The technology that America’s infrastructure is now hopelessly dependent upon continues to fail, as it was reported this week that one of the most popular FinTech (Financial Technology) apps, which are supposed to “reinvent” banking by getting rid of such pesky nuisances such as over-draft charges, having to wait until your paycheck clears before having access to funds, and many other wonderful Big Tech promises that have convinced swindled tens of millions of people to open accounts on these FinTech apps, has left millions of customers today without access to their funds on deposit.

The collapse of a fintech firm with 10 million users has left many Americans without access to their money

A dispute between a fintech startup and its banking partners has ensnared potentially millions of Americans, leaving them without access to their money for nearly two weeks, according to recent court documents.

Since last year, Synapse — an Andreessen Horowitz-backed startup that serves as a middle-man between customer-facing fintech brands and FDIC-backed banks — has had disagreements with several of its partners about how much in customer balances it owed.

The situation deteriorated in April after Synapse declared bankruptcy following the exodus of several key partners.
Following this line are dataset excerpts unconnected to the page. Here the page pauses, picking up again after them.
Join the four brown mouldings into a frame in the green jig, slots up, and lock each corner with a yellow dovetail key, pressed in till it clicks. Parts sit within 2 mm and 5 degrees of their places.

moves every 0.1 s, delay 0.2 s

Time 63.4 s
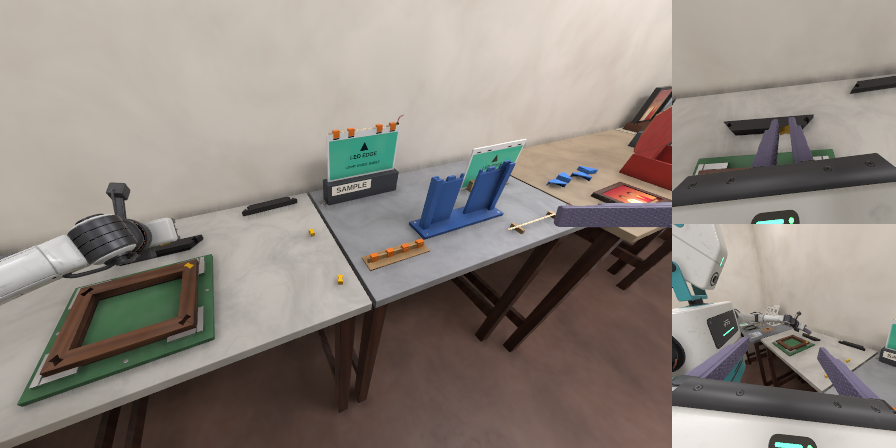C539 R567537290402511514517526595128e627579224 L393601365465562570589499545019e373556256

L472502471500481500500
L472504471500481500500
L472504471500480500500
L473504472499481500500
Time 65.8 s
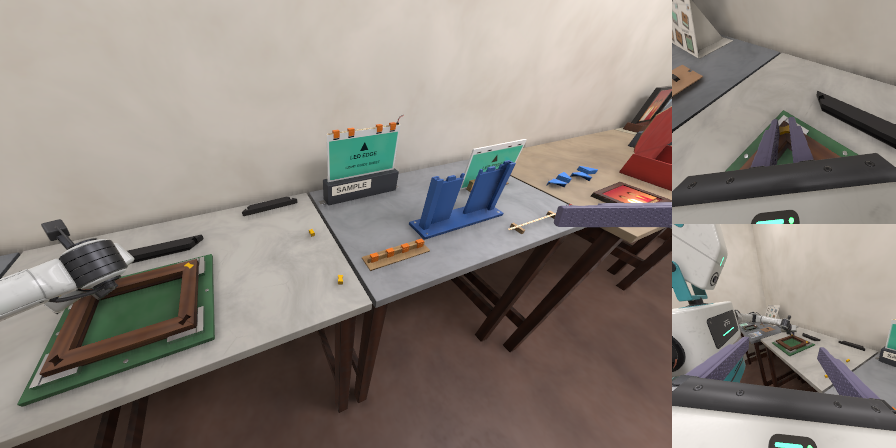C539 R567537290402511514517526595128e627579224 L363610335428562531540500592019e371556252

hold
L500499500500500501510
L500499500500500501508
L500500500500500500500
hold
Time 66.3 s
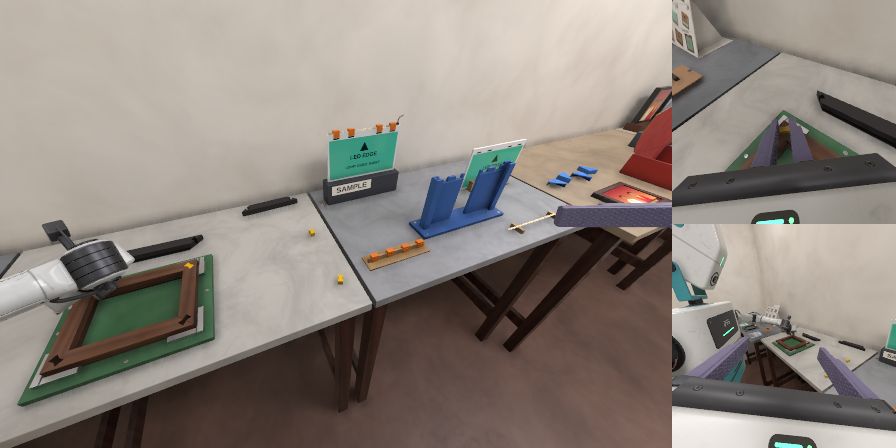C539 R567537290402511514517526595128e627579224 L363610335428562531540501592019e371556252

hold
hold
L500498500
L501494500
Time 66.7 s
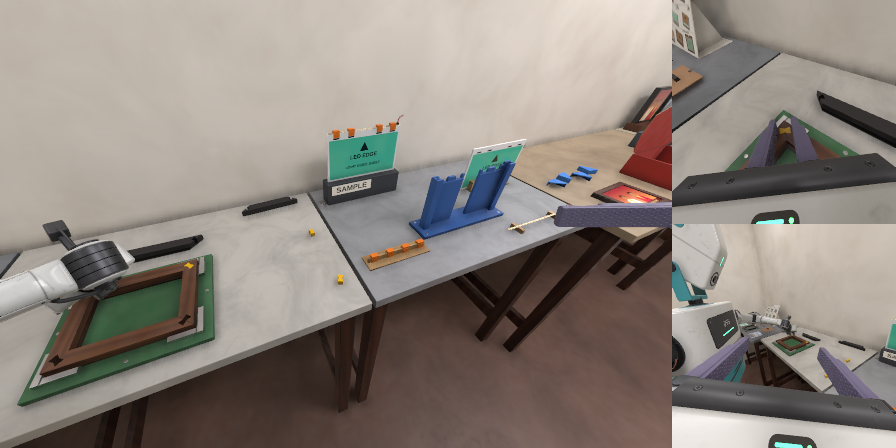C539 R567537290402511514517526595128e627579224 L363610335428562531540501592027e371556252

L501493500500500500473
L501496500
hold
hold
On May 11, Synapse cut off access to a technology system that enabled lenders, including Evolve Bank & Trust, to process transactions and account information, according to the filings.

That has left users of several fintech services stranded with no access to their funds, according to testimonials filed this week in a California bankruptcy court.

One customer, a Maryland teacher named Chris Buckler, said in a May 21 filing that his funds at crypto app Juno were locked because of the Synapse bankruptcy.

“I am increasingly desperate and don’t know where to turn,” Bucker wrote. “I have nearly $38,000 tied up as a result of the halting of transaction processing. This money took years to save up.”

Until recently, Synapse, which calls itself the biggest “banking as a service” provider, helped a wide swath of the U.S. fintech universe provide services like checking accounts and debit cards. Former partners included Mercury, Dave and Juno, well-known fintech firms that catered to segments including startups, gig workers and crypto users.

Synapse had contracts with 20 banks and 100 fintechs, resulting in about 10 million end users, according to an April filing from founder and CEO Sankaet Pathak. (Source.)

These funds on deposit with these FinTech apps are NOT FDIC insured. And a judge just ruled that if you lost your money on this app, too bad.

As I have been warning for over a year and a half, if you trust in the technology, you risk losing everything as a reward for your faith in Big Tech, as the Big Tech Crash that started in 2022 just after the demise of FTX, with its billionaire founder now sitting in prison, is now accelerating.

Federal bank regulators are not coming to rescue the thousands of fintech customers who have lost access to their money during the unfolding bankruptcy of banking-as-a-service provider Synapse Financial Technologies or the millions more who are at risk.

That was the grim news delivered in a five-hour hearing today before U.S. Bankruptcy Court Judge Martin R. Barash, of the Central District of California.

Earlier this week, he’d urged federal regulators to step in to protect “everyday people” and prevent a “potential disaster.”

While the fintech industry is new and largely unregulated, he observed, the customers should be thought of as “depositors.”

The most immediate cause of pain for individual consumers is a dispute between bankrupt Synapse and one of its bank partners, Arkansas-based Evolve Bank & Trust.

That disagreement has left customers of fintechs Yotta Technologies, Juno Finance and Copper Banking unable to access the money in their accounts or use the credit and debit cards tied to them since May 11th.

But Assistant U.S. Attorney Elan Levey, representing the U.S. Trustee (the arm of the Justice Department involved in bankruptcy cases), said she had investigated Barash’s idea and federal banking regulators couldn’t intervene.

“It’s my understanding that the FDIC insurance coverage is only available in the event of a bank failure,” she said. (Source.)

Some reactions from depositors who cannot access their funds.

Among the affected customers is Mark Egidi, a 39-year-old mechanic from Phoenix.

He switched his direct deposit to Yotta for its gamified savings rewards and FDIC insurance.

Now, with an 11-month-old child, recent hand surgery, and no access to his funds, Egidi faces severe financial strain. “At this moment in time, it is absolutely every penny that I have.” (Source.)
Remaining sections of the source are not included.